1

Lets assume that I have a SQL Server database and a table which looks like:

Id int NOT NULL,
Date date NOT NULL

I have corresponding entity framework model:

public class Bundle
{
    public int Id {get; set;}
    public DateTime Date {get; set;}
}

User can type a string that can be anything. I need to find all items where Date, or any part of date, contains string entered by user. So, basically, I need to perform query:

SELECT Id, Date
FROM Bundles
WHERE Date LIKE '%user_query_here%'

My first attempt was

query.Where(b => b.Date.ToShortDateString().Contains(filter.Date))

This throws a NotSupportedException, so I tried this:

query.Where(b => Convert.ToString(b.Date).Contains(filter.Date));

Please note, that filter.Date is string. Its not a DateTime structure.

This also throws an exception. So my question is how execute query written above?
PS: I can't perform filtering in memory, this table has many thousands of rows.

4
  • Are you sure about your requirement? This looks really dangerous to me to rely on the string representation of a date. What if the culture between client and server is different? Commented Jul 4, 2014 at 12:42
  • Yes, I'm totaly sure. And I'm not afraid about issues, that can happen if culture on server and client are different. Commented Jul 4, 2014 at 12:50
  • You're aware this is going to be dog-slow, right, as it won't use indices? If you had a Calendar table you could run the date-search against that (much smaller table, with separated columns in indices too), which could then be joined as part of a regular range query.... but I'm not sure how to deal with that in Entity Framework. Commented Jul 4, 2014 at 13:02
  • Yes, I know about indexes. This is not a big deal because I have no index on this column. Commented Jul 4, 2014 at 13:13

1 Answer 1

5

There's no simple way to convert a datetime to string with l2e, sadly.
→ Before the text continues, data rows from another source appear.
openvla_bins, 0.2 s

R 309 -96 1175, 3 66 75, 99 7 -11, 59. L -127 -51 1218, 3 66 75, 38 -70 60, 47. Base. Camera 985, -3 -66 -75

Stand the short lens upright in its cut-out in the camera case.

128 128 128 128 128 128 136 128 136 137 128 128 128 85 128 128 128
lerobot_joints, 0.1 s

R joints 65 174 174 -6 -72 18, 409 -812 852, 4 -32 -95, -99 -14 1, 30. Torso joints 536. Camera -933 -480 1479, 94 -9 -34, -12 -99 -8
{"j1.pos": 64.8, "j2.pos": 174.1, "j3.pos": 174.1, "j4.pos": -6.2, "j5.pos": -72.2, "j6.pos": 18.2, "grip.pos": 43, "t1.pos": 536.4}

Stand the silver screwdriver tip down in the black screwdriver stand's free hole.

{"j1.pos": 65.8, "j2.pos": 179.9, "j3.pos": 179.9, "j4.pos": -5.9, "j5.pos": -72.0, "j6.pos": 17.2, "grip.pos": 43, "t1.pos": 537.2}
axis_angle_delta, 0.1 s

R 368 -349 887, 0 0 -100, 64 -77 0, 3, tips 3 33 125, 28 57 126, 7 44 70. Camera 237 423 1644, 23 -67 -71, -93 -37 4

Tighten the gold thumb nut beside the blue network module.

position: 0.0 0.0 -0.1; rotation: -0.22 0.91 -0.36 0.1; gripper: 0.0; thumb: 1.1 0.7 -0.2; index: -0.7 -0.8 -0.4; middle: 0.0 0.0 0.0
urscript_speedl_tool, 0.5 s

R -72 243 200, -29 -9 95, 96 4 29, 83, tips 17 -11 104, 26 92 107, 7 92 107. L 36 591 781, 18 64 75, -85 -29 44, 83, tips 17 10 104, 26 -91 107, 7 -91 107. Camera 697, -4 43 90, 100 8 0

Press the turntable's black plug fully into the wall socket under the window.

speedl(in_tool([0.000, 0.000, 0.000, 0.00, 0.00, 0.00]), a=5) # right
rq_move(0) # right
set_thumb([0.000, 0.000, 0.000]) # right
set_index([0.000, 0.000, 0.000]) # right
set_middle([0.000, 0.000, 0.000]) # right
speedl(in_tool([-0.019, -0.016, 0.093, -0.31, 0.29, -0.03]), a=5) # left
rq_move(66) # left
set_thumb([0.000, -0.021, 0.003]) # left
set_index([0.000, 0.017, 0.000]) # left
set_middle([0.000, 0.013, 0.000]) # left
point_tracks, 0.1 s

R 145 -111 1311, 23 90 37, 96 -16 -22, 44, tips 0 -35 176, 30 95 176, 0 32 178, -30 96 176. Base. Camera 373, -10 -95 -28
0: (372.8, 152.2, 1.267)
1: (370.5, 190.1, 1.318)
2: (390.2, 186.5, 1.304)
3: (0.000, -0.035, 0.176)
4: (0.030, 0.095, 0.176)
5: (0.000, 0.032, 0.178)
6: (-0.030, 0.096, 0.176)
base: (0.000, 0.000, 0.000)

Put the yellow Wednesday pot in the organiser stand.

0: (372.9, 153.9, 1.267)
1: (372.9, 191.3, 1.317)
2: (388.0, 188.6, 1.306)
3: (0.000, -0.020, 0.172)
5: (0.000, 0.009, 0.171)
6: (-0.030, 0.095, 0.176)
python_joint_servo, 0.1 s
You may use some SqlFunctions methods

SqlFunctions.DatePart

will return an int representing a part of the Date (year, month, day for example).

and

SqlFunctions.StringConvert

can help you to convert the int in a string (casting it to double first), which you can then concatenate.

Something like

.Where(b => (SqlFunctions.StringConvert((double)SqlFunctions.DatePart("y", b)) 
           + SqlFunctions.StringConvert((double)SqlFunctions.DatePart("m", b))
           //etc.
             ).Contains(filter.Date)

of course this is unreadable, and really not index-friendly.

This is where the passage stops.